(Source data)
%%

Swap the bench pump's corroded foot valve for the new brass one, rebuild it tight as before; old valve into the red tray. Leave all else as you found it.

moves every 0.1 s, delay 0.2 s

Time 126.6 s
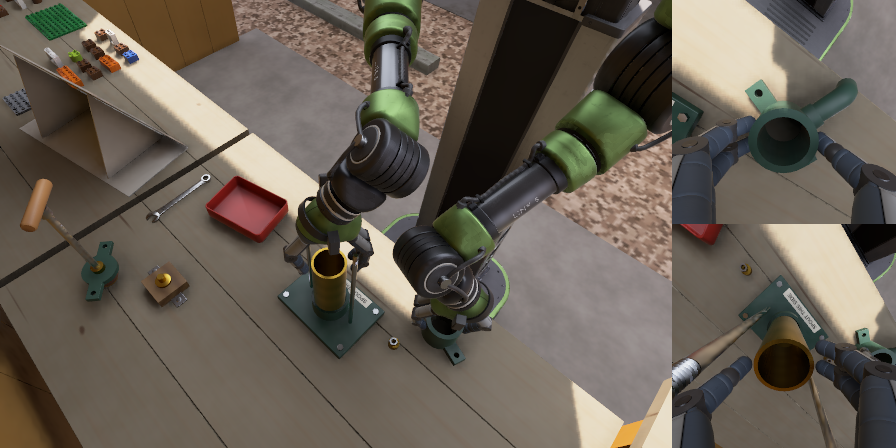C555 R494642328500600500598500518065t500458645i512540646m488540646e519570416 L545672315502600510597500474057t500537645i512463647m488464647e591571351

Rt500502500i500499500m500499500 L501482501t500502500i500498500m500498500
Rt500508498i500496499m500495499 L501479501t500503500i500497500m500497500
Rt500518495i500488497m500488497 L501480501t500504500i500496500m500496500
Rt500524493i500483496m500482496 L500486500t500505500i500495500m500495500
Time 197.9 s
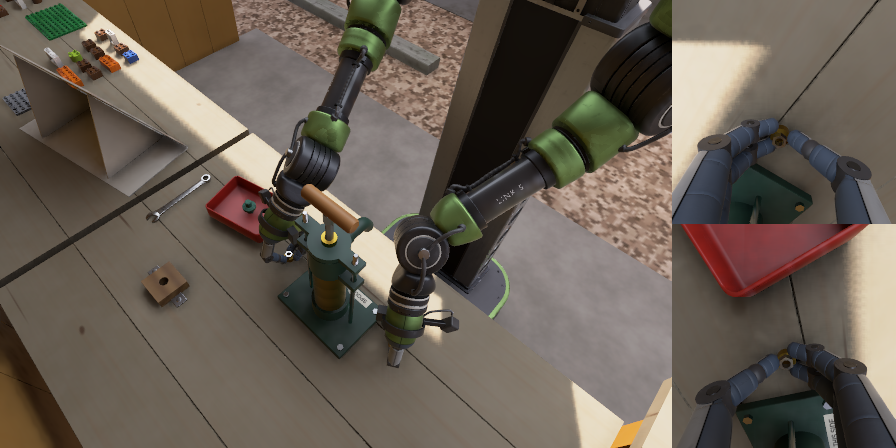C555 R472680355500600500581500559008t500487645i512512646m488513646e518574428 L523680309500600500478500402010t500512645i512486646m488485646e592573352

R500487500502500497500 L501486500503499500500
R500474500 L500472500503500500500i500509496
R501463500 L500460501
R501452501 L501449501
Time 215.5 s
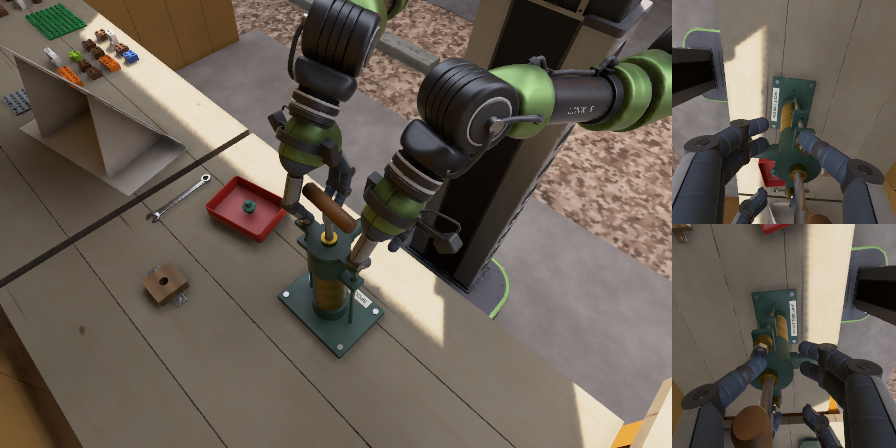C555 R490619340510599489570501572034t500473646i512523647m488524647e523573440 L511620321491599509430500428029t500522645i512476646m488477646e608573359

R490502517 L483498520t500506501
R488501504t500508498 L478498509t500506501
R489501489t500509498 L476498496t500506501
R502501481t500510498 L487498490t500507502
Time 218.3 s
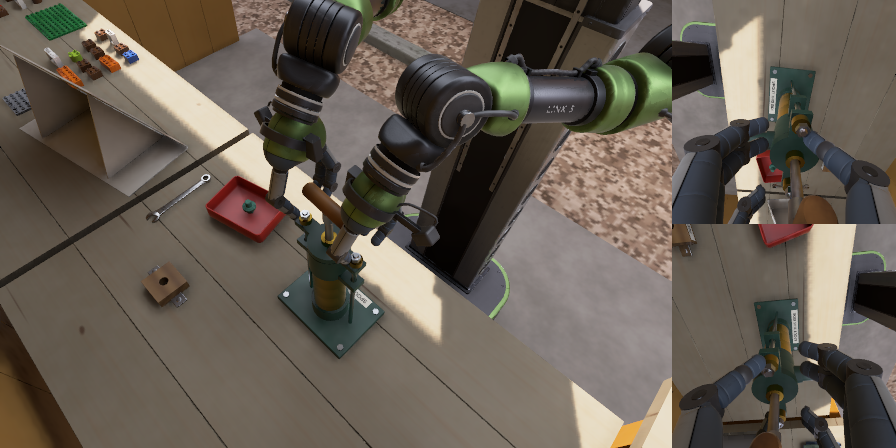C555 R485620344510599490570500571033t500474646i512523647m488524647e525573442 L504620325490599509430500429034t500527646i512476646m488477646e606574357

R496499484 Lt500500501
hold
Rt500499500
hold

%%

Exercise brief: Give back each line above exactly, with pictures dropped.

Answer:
Swap the bench pump's corroded foot valve for the new brass one, rebuild it tight as before; old valve into the red tray. Leave all else as you found it.

moves every 0.1 s, delay 0.2 s

Time 126.6 s
C555 R494642328500600500598500518065t500458645i512540646m488540646e519570416 L545672315502600510597500474057t500537645i512463647m488464647e591571351

Rt500502500i500499500m500499500 L501482501t500502500i500498500m500498500
Rt500508498i500496499m500495499 L501479501t500503500i500497500m500497500
Rt500518495i500488497m500488497 L501480501t500504500i500496500m500496500
Rt500524493i500483496m500482496 L500486500t500505500i500495500m500495500
Time 197.9 s
C555 R472680355500600500581500559008t500487645i512512646m488513646e518574428 L523680309500600500478500402010t500512645i512486646m488485646e592573352

R500487500502500497500 L501486500503499500500
R500474500 L500472500503500500500i500509496
R501463500 L500460501
R501452501 L501449501
Time 215.5 s
C555 R490619340510599489570501572034t500473646i512523647m488524647e523573440 L511620321491599509430500428029t500522645i512476646m488477646e608573359

R490502517 L483498520t500506501
R488501504t500508498 L478498509t500506501
R489501489t500509498 L476498496t500506501
R502501481t500510498 L487498490t500507502
Time 218.3 s
C555 R485620344510599490570500571033t500474646i512523647m488524647e525573442 L504620325490599509430500429034t500527646i512476646m488477646e606574357

R496499484 Lt500500501
hold
Rt500499500
hold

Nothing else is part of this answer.